= Canine Chiari-like malformation =

Disease in dogs
Chiari-like malformation (CM) the most common cause of foramen magnum obstruction and syringomyelia in dogs. Syringomyelia (SM) is a disease of the spinal cord typified by fluid filled cavities, or syrinxes, within the spinal cord substance but it can cause pain by disrupting the cerebrospinal fluid (CSF), in the brain CM is a condition characterized by the mismatch of size between the brain and the skull. CM is very widespread in many Toy breed dogs and has been studied in the Cavalier King Charles Spaniel and the Griffon Bruxellois (Brussels Griffon) and Chihuahua. As many as 95% of Cavalier King Charles Spaniels may have CM. It is worldwide in scope and not limited to any country, breeding line, or kennel, and experts report that it is believed to be inherited CM is so widespread in the Cavalier that it may be an inherent part of the CKCS's breed standard.

This disease not only affects thousands of dogs, but a similar condition affects over three-hundred-thousand children yearly. Therefore, canines are an appropriate model for the treatment of the human condition.

==Symptoms==
Clinical signs for CM include behavioural signs of pain vocalization, head scratching/rubbing, reduced activity, reduced stairs/jumping ability, spinal pain, altered emotional state (behavioural change to more timid, anxious or aggressive), sleep disturbance and touch aversion. Common symptoms in human patients include, severe headache and neck pain, dizziness, vertigo, disequilibrium, visual disturbances, ringing in the ears, difficulty swallowing, palpitations, sleep apnea, muscle weakness, impaired fine motor skills, chronic fatigue and painful tingling of the hands and feet, and pruritus.

==Diagnosis==
Diagnosis of CM alone is challenging and identified by anatomical characteristics and ruling out other disorders. Whole spine Magnetic Resonance Imaging (MRI) may be used to evaluate the extent of syrinx formation (fluid filled cavity within the spinal cord) in CM dogs, developing a thermal camera-based screening test for the disorder and a method of measuring the actual syrinx volume from MR images.

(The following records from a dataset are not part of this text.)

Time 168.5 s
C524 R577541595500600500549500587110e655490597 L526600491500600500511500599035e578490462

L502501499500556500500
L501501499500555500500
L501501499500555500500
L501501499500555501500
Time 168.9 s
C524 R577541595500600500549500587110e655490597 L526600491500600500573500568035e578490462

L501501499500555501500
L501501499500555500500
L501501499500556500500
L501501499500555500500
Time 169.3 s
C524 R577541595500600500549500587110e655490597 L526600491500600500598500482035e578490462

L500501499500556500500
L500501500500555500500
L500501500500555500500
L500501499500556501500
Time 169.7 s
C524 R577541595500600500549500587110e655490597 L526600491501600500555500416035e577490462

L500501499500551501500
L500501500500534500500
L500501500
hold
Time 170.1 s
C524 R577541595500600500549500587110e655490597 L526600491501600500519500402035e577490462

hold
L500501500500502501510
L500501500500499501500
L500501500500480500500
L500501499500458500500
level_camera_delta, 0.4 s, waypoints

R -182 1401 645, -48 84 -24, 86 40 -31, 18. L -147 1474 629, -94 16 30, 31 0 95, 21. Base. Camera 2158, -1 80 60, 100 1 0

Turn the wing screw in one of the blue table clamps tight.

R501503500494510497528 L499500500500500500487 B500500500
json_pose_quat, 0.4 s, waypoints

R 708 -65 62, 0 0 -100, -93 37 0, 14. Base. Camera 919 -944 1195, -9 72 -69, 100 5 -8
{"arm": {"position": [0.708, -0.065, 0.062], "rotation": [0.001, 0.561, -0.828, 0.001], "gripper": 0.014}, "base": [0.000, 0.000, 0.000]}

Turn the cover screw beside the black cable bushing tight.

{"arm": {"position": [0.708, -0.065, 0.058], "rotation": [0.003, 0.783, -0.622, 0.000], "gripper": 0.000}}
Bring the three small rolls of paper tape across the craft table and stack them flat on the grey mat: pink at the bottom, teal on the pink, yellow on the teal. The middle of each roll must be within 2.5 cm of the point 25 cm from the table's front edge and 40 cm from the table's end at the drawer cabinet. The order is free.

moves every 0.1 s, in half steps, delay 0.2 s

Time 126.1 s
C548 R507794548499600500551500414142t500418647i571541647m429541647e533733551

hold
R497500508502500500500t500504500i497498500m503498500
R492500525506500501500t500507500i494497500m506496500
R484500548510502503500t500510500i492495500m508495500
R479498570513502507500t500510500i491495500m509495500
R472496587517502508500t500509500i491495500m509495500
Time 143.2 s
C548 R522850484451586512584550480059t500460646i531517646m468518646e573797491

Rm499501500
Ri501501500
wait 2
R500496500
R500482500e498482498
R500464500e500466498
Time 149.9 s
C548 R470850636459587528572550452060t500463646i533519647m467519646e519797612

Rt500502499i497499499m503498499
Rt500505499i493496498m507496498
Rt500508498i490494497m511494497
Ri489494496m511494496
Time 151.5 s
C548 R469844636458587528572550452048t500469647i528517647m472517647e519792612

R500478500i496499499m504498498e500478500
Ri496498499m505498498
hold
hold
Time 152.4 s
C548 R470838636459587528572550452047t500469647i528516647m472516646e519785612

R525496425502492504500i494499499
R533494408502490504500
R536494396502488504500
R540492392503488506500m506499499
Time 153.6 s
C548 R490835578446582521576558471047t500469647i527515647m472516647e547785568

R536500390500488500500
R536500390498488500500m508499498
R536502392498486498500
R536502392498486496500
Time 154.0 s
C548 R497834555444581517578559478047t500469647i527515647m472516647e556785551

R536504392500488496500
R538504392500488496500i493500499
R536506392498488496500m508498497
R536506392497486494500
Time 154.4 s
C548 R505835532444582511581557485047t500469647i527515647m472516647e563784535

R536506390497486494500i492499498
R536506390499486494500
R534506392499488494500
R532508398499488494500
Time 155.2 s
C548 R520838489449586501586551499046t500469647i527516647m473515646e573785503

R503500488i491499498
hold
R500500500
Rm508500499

Before the introduction of MRI, the diagnosis of CM and SM were commonly confused with that of allergic skin disorders, disk disease, ear infections and epilepsy. After CM was reported in human patients, the initial research was provided for the diagnosis of animals. MRI in animals is safe, however, to ensure that the patient remains motionless, light general anesthesia is required.

According to recent studies, thermography may be a useful tool in the diagnosis of CM and SM. Thermography requires no sedation or clipping of hair for a dog to be imaged by the infrared camera. After the image is captured, computer software is used to assess changes in the temperature and color pattern to detect abnormality.

==Treatment==
The type of treatment needed for dogs diagnosed with CM/SM depends on the severity of the condition and the age of the dog. Young dogs with clinical signs should be considered for surgical removal to minimize the progression of the disease as the dog ages. Older dogs with little or no clinical signs may be treated medically, rather than surgically. However, severe cases of CM/SM may require surgery regardless of age. The goal of surgery is syrinx decompression through restoration of normal cerebrospinal fluid circulation.

The surgical treatment of CM in dogs is described as "foramen magnum decompression FMD". Despite an approximately 80% success rate with this surgical technique, there is a 25% to 50% relapse, primarily due to excessive scar tissue formation at the decompression site. A cranioplasty may be performed instead, in which a plate, constructed using titanium mesh and bone cement, is fixed to the back of the skull following a standard FMD procedure. The procedure had been effective in humans. The postoperative relapse rate associated with the titanium cranioplasty procedure is less than 7%.
==History==
The name "Chiari-like" derives from one of the early scientists who diagnosed a similar structural condition in children, Dr. Hans Chiari.